Impact of Massachusetts healthcare reform on access to care and health outcomes

Saturday, October 10, 2015: 9:20 AM
Jade Scangarello, B.S. , Economics, Bentley University, Waltham, MA
Dhaval Dave, Ph.D. , Economics, Bentley University & National Bureau of Economic Research, Waltham, MA
Over the past few years, there has been heated debate involving the Affordable Care Act (ACA) being placed into law in 2010 and its consequences on the number of uninsured and their health status. In order to inform the potential effects of the ACA, the following study will draw lessons from the 2006 Massachusetts Healthcare Reform, upon which the ACA was modeled, and assess the effects of this reform on insurance status, access to healthcare, and health outcomes. This study also provides valuable input towards a comprehensive assessment of the MA Healthcare Reform to date.

The analyses are based on multiple waves of the Behavioral Risk Factor Surveillance System (BRFSS), spanning 2003-2013, a period which enveloped the implementation of the reform.

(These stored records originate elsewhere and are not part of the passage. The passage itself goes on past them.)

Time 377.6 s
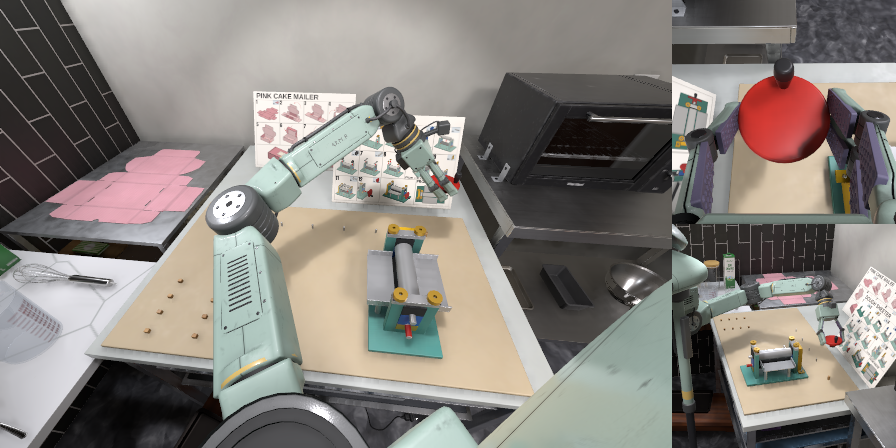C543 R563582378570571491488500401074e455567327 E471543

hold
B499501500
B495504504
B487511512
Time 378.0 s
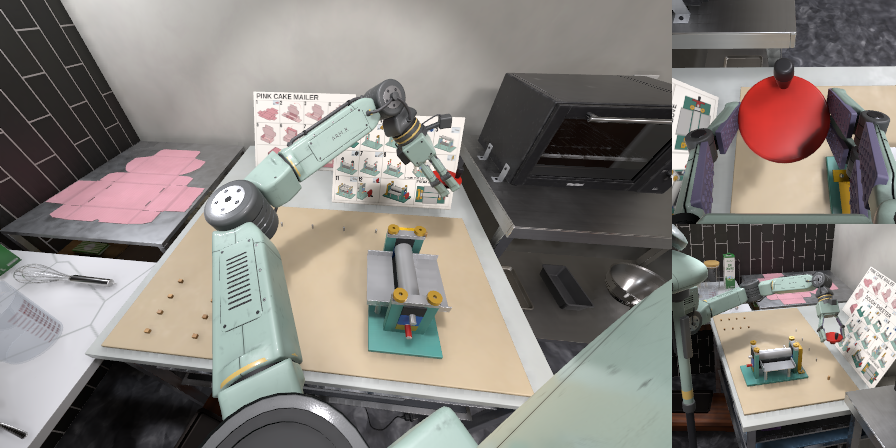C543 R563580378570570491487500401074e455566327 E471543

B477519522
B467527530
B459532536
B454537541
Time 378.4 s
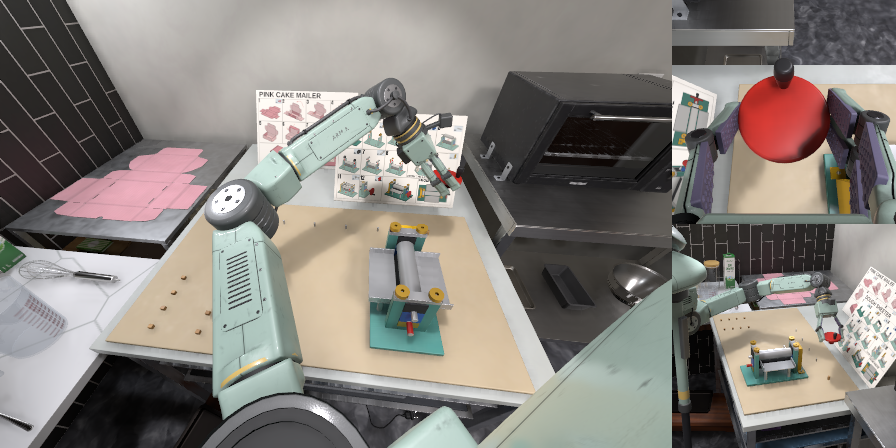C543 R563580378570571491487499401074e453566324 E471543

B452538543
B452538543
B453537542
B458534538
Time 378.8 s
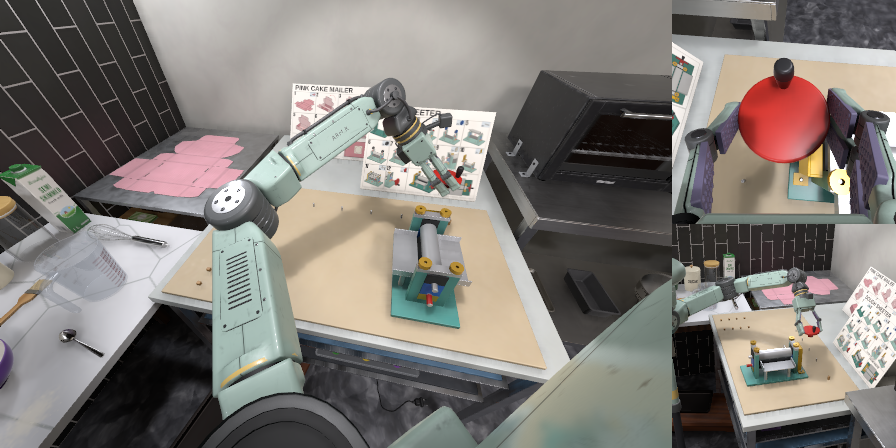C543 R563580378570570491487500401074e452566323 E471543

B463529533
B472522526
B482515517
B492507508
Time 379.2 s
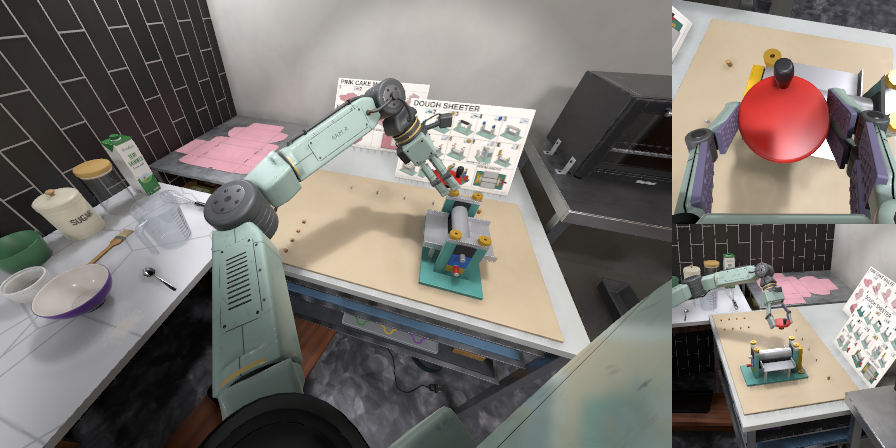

The BRFSS is a large-scale nationally-representative survey of individuals conducted by the Centers for Disease Control and Prevention (CDC).  The dataset yields information on over 3.3 million individuals surveyed over the sample period.  Three broad categories of outcomes are considered relating to 1) insurance status; 2) healthcare access; and 3) physical and mental health outcomes.   Estimates are based on difference-in-differences (DD) models, which compare MA against an array of counterfactual control states before and after the reform, controlling for a rich set of individual characteristics in addition to unobserved state-level differences and national trends through state and time fixed effects.

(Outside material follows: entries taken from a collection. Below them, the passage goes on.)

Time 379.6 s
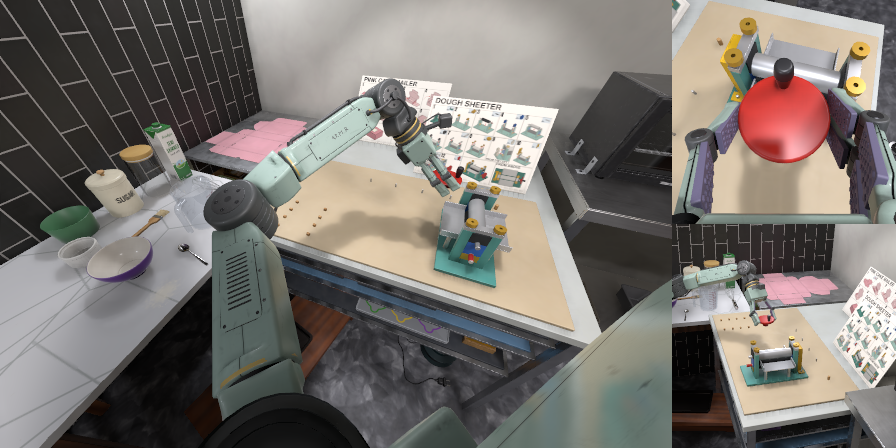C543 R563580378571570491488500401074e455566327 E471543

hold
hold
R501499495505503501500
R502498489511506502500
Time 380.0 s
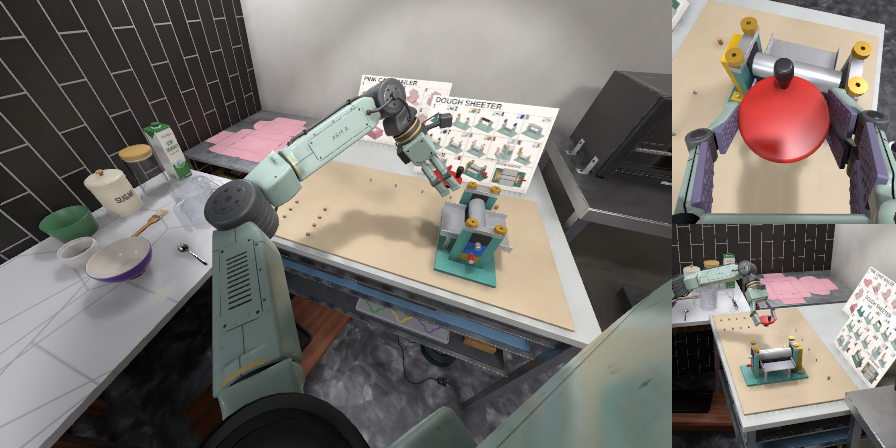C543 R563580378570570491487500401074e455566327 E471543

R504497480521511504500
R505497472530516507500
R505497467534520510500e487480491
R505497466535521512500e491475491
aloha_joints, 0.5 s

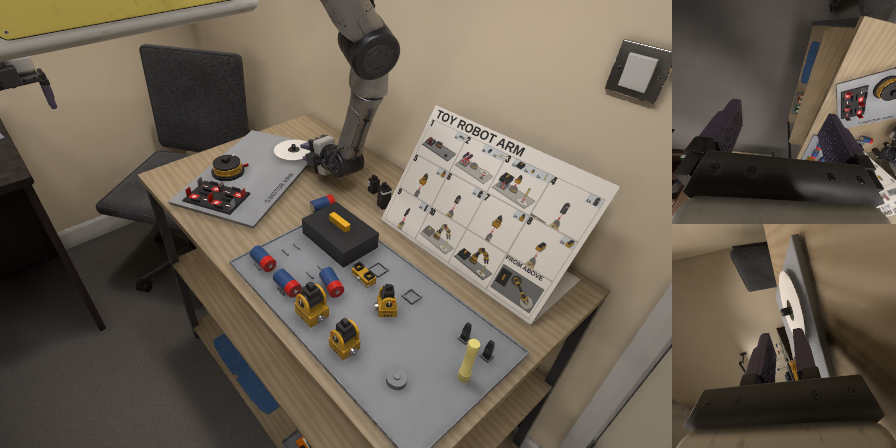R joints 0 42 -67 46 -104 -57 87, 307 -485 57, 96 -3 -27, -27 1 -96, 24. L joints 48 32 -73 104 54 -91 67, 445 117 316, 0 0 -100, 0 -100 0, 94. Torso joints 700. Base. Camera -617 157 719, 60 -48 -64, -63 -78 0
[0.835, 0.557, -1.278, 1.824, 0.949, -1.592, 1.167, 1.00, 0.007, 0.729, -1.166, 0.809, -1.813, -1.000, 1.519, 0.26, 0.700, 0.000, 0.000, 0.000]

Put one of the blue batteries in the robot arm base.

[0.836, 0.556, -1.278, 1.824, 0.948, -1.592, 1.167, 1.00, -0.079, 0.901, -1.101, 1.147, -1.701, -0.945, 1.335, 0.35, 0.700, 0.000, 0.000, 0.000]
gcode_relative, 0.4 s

These estimates suggest that the healthcare reform in MA significantly reduced the rate of uninsurance by 3-4 percentage points relative to control states.  This increase in coverage also improved healthcare access, such that fewer individuals in MA reported forgoing needed medical care due to cost reasons.  Healthcare reform in MA is also associated with improvements in both physical and mental health, though these effects are small and imprecisely estimated.  This latter result is likely due to insurance and coverage affecting health outcomes in a cumulative manner and with some time lag; thus, stronger identifiable results on health may take time to materialize.  These estimates have implications for how the Affordable Care Act (ACA) may also potentially impact measures of insurance coverage, healthcare access, and health for the country as a whole.  Given that the ACA was partly modeled after the MA reform, we draw on our estimates for MA to project the effects of the ACA on outcomes related to access and health.